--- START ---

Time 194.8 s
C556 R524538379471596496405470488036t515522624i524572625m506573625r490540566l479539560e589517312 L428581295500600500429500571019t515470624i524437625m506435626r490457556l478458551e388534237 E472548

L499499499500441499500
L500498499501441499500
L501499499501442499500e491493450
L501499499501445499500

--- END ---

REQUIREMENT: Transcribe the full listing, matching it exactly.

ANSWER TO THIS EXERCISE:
Time 194.8 s
C556 R524538379471596496405470488036t515522624i524572625m506573625r490540566l479539560e589517312 L428581295500600500429500571019t515470624i524437625m506435626r490457556l478458551e388534237 E472548

L499499499500441499500
L500498499501441499500
L501499499501442499500e491493450
L501499499501445499500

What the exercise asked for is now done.